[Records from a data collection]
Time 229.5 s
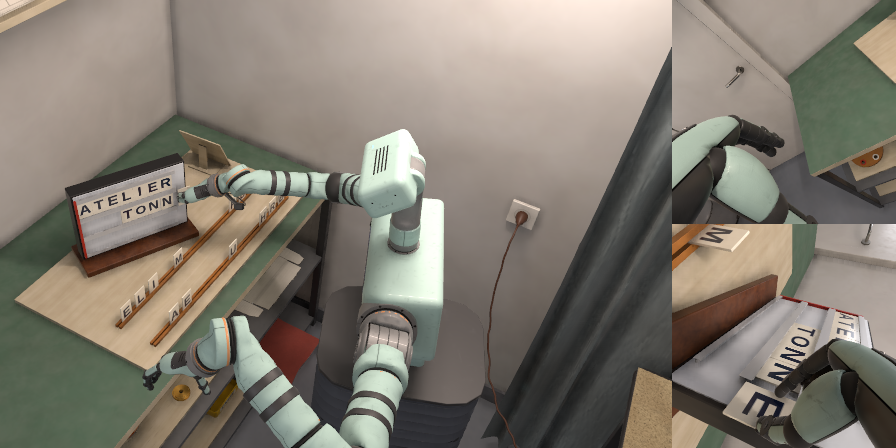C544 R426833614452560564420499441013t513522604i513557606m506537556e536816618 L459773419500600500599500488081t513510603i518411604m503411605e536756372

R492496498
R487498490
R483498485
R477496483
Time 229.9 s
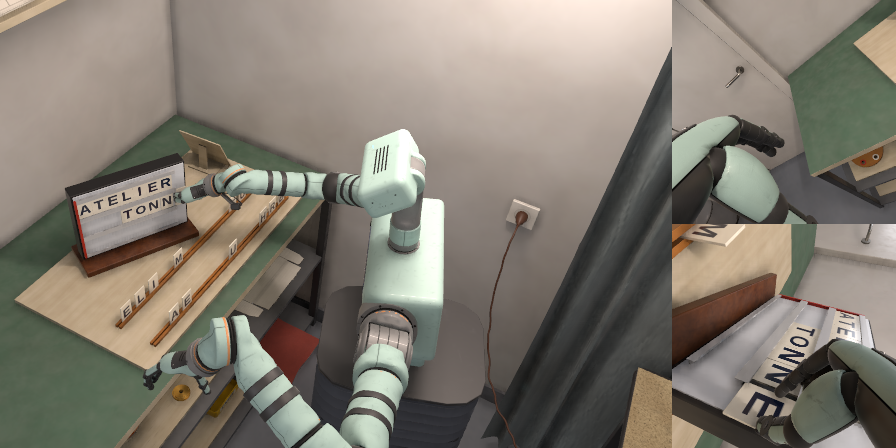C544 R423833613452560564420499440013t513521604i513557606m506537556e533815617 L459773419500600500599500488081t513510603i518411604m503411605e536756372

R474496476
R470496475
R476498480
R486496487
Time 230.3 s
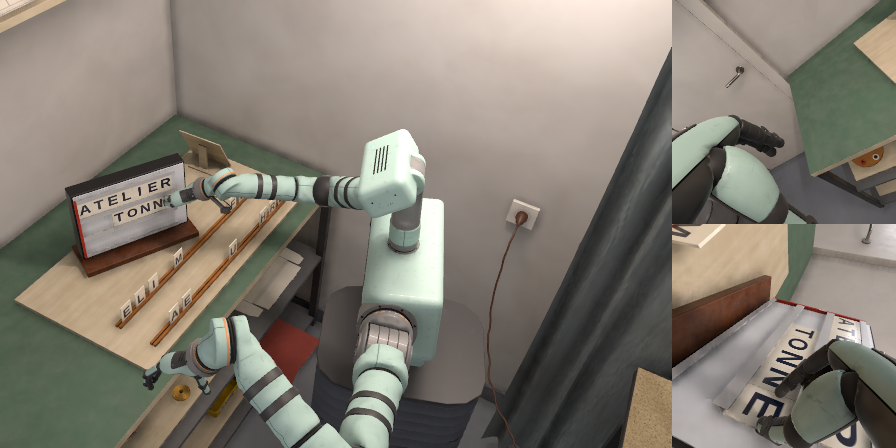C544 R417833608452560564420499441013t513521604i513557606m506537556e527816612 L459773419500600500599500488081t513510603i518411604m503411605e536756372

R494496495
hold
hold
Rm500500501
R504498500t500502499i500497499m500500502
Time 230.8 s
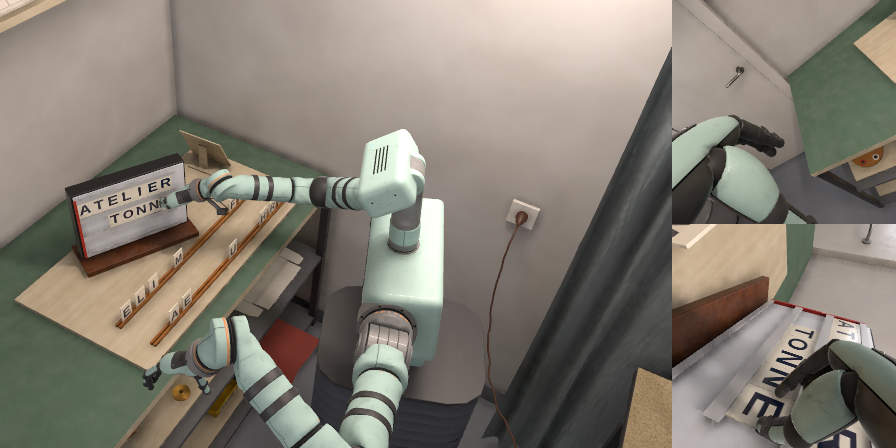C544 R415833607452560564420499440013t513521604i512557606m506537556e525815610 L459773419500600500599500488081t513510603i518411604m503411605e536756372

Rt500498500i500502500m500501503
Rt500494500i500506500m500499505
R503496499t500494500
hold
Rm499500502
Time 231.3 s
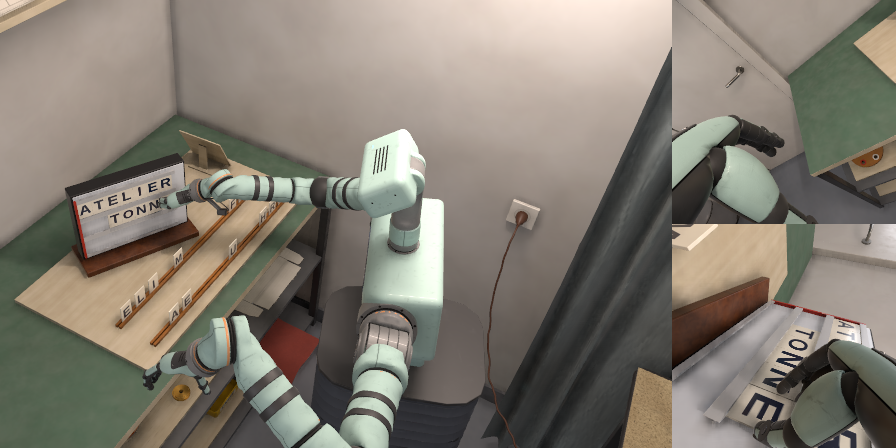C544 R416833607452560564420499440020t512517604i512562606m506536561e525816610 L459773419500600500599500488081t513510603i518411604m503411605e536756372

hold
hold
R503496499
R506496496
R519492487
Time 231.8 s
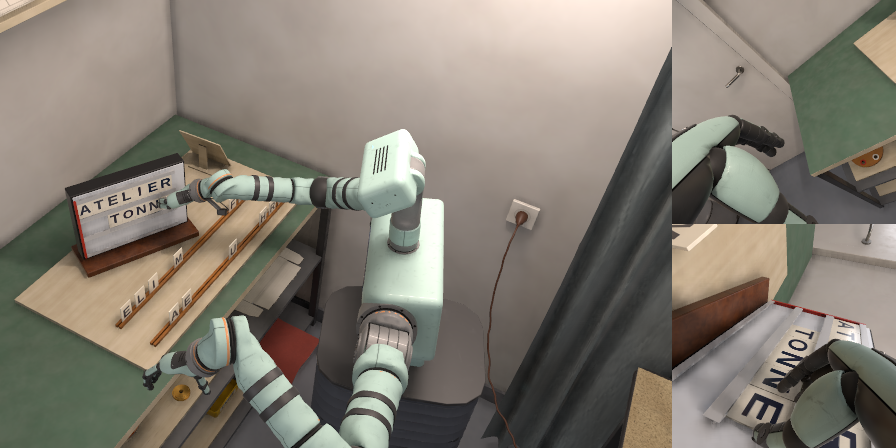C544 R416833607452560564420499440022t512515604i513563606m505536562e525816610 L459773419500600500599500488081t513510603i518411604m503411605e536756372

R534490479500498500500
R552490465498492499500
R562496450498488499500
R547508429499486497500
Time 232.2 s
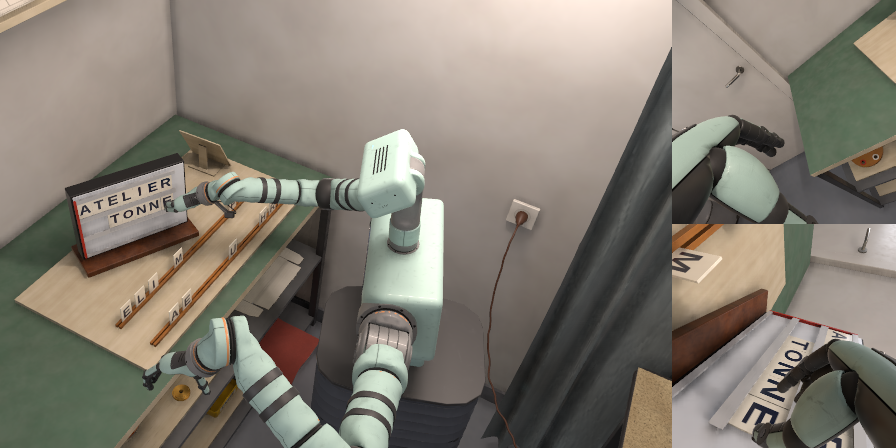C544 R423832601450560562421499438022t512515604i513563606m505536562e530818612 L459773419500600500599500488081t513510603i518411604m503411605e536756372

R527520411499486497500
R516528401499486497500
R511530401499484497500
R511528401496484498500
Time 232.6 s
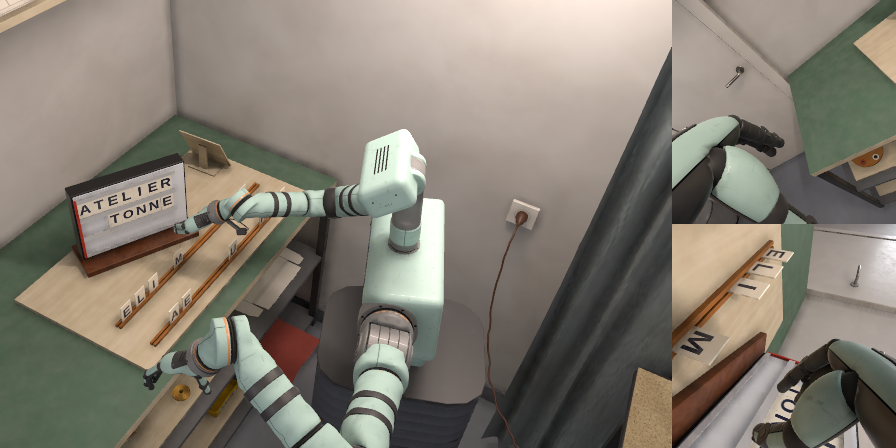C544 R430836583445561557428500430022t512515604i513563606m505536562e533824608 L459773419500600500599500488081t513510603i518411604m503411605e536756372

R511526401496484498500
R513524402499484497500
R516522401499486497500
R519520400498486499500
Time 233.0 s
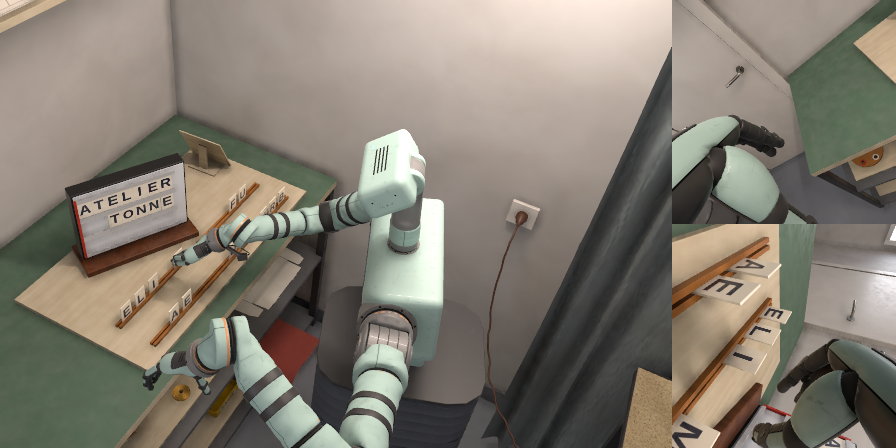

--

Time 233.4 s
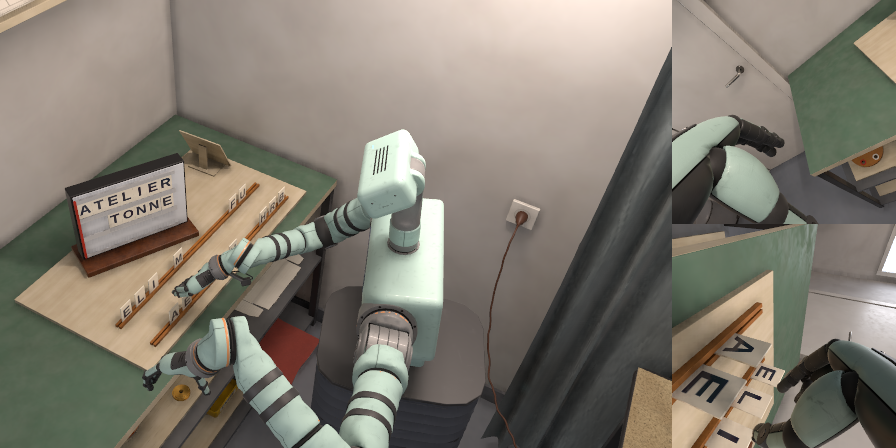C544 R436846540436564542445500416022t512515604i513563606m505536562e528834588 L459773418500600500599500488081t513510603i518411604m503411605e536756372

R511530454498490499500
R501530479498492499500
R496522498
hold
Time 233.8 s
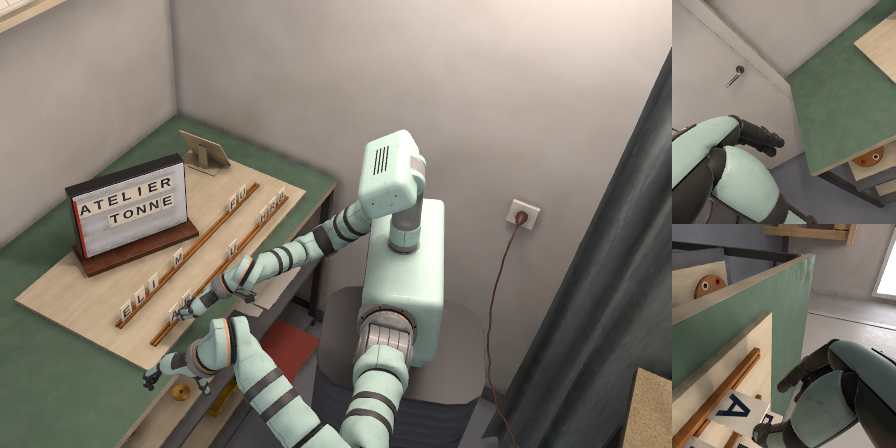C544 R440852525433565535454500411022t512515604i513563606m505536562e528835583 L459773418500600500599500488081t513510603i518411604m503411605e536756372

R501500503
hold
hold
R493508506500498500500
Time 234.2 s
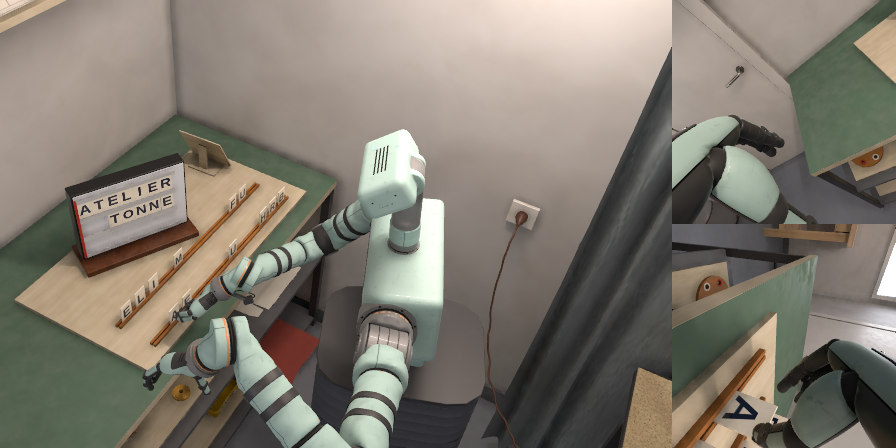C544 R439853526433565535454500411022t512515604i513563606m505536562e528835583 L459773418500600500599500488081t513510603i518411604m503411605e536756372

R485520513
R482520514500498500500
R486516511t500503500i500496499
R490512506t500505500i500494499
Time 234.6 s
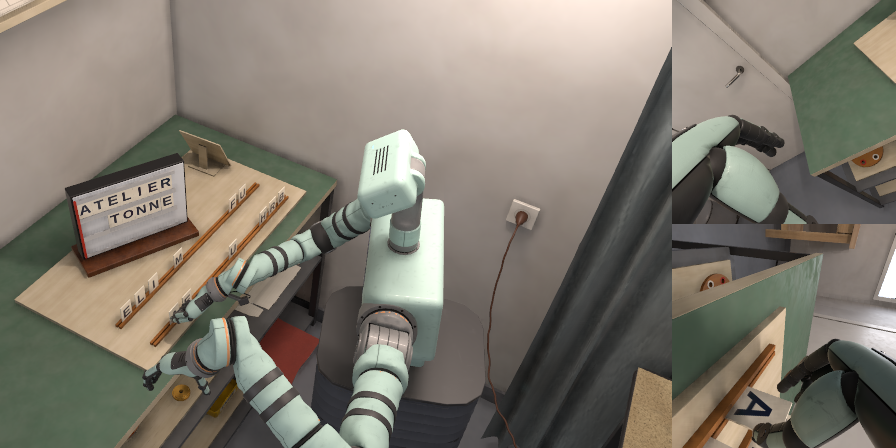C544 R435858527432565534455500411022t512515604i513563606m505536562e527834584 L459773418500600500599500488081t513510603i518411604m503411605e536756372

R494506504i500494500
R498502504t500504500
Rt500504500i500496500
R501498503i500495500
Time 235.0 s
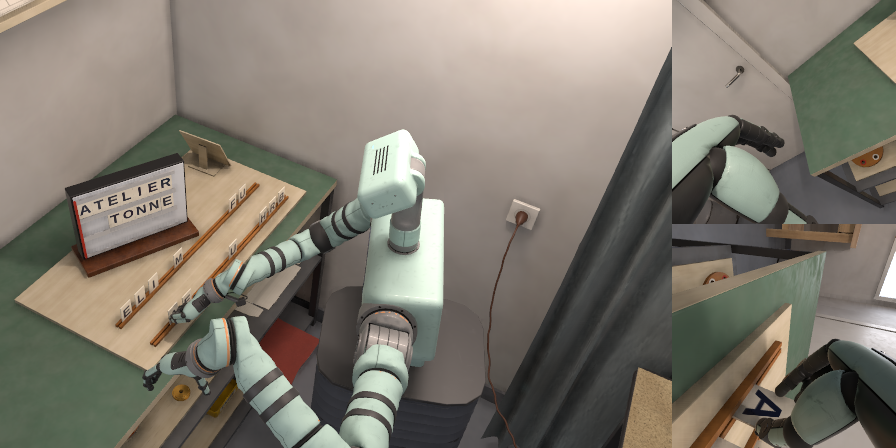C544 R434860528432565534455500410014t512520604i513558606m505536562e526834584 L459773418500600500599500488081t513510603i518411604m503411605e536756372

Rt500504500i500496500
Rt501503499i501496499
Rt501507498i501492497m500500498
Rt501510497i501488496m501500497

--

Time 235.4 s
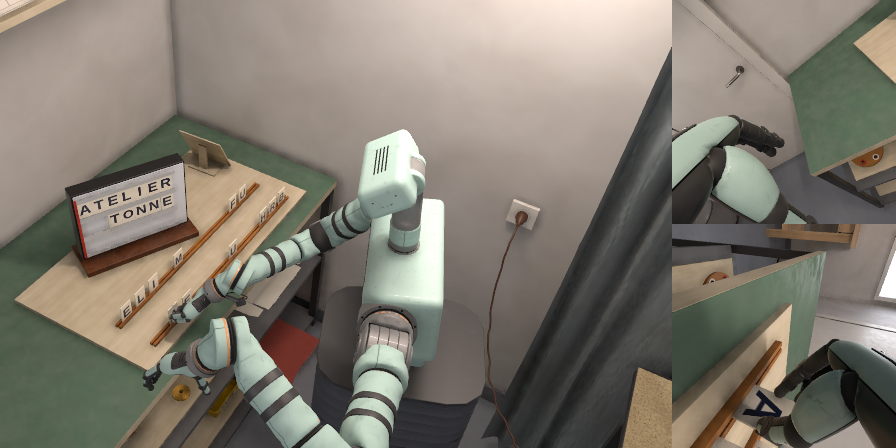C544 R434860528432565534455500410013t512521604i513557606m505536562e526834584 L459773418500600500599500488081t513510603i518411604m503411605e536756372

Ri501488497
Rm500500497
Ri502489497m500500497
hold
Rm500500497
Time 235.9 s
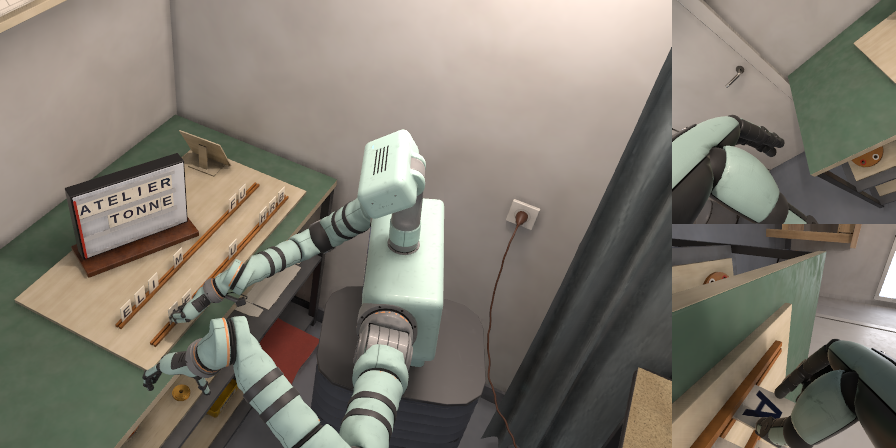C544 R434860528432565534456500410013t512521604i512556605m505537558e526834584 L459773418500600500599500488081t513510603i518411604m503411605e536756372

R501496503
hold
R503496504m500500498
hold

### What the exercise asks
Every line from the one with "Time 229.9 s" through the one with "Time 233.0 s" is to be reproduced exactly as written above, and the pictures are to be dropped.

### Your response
Time 229.9 s
C544 R423833613452560564420499440013t513521604i513557606m506537556e533815617 L459773419500600500599500488081t513510603i518411604m503411605e536756372

R474496476
R470496475
R476498480
R486496487
Time 230.3 s
C544 R417833608452560564420499441013t513521604i513557606m506537556e527816612 L459773419500600500599500488081t513510603i518411604m503411605e536756372

R494496495
hold
hold
Rm500500501
R504498500t500502499i500497499m500500502
Time 230.8 s
C544 R415833607452560564420499440013t513521604i512557606m506537556e525815610 L459773419500600500599500488081t513510603i518411604m503411605e536756372

Rt500498500i500502500m500501503
Rt500494500i500506500m500499505
R503496499t500494500
hold
Rm499500502
Time 231.3 s
C544 R416833607452560564420499440020t512517604i512562606m506536561e525816610 L459773419500600500599500488081t513510603i518411604m503411605e536756372

hold
hold
R503496499
R506496496
R519492487
Time 231.8 s
C544 R416833607452560564420499440022t512515604i513563606m505536562e525816610 L459773419500600500599500488081t513510603i518411604m503411605e536756372

R534490479500498500500
R552490465498492499500
R562496450498488499500
R547508429499486497500
Time 232.2 s
C544 R423832601450560562421499438022t512515604i513563606m505536562e530818612 L459773419500600500599500488081t513510603i518411604m503411605e536756372

R527520411499486497500
R516528401499486497500
R511530401499484497500
R511528401496484498500
Time 232.6 s
C544 R430836583445561557428500430022t512515604i513563606m505536562e533824608 L459773419500600500599500488081t513510603i518411604m503411605e536756372

R511526401496484498500
R513524402499484497500
R516522401499486497500
R519520400498486499500
Time 233.0 s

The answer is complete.